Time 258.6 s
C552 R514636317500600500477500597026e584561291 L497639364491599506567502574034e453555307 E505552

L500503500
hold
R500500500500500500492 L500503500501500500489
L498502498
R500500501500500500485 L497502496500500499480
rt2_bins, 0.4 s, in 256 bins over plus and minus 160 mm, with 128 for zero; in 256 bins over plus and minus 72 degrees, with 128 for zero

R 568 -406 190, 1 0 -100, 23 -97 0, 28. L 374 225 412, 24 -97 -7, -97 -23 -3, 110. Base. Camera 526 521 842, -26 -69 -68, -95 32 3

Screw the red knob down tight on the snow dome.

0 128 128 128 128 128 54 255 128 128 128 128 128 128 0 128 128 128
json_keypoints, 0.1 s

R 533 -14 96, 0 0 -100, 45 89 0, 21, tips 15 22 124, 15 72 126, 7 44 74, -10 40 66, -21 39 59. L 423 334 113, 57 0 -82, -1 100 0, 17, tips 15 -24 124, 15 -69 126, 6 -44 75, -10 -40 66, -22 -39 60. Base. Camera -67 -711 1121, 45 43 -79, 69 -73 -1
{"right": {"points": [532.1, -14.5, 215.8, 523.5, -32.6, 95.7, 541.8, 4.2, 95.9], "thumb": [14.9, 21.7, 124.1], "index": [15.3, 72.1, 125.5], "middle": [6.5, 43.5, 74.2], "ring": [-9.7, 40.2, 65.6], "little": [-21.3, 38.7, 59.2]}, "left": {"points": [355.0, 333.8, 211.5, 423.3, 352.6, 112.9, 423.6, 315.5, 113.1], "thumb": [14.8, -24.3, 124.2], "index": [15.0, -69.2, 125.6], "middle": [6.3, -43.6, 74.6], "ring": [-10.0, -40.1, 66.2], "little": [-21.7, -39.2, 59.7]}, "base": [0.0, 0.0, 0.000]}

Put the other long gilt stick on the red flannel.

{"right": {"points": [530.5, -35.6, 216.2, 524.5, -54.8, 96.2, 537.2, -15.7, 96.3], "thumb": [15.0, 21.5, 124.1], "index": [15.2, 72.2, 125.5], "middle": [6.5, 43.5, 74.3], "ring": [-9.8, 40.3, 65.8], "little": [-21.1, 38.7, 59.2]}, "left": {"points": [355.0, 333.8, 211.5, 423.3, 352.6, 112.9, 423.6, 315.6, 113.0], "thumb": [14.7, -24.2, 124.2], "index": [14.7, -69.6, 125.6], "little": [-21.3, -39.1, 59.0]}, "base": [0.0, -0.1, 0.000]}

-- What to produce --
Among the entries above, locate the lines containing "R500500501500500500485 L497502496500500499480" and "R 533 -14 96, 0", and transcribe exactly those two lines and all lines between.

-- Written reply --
R500500501500500500485 L497502496500500499480
rt2_bins, 0.4 s, in 256 bins over plus and minus 160 mm, with 128 for zero; in 256 bins over plus and minus 72 degrees, with 128 for zero

R 568 -406 190, 1 0 -100, 23 -97 0, 28. L 374 225 412, 24 -97 -7, -97 -23 -3, 110. Base. Camera 526 521 842, -26 -69 -68, -95 32 3

Screw the red knob down tight on the snow dome.

0 128 128 128 128 128 54 255 128 128 128 128 128 128 0 128 128 128
json_keypoints, 0.1 s

R 533 -14 96, 0 0 -100, 45 89 0, 21, tips 15 22 124, 15 72 126, 7 44 74, -10 40 66, -21 39 59. L 423 334 113, 57 0 -82, -1 100 0, 17, tips 15 -24 124, 15 -69 126, 6 -44 75, -10 -40 66, -22 -39 60. Base. Camera -67 -711 1121, 45 43 -79, 69 -73 -1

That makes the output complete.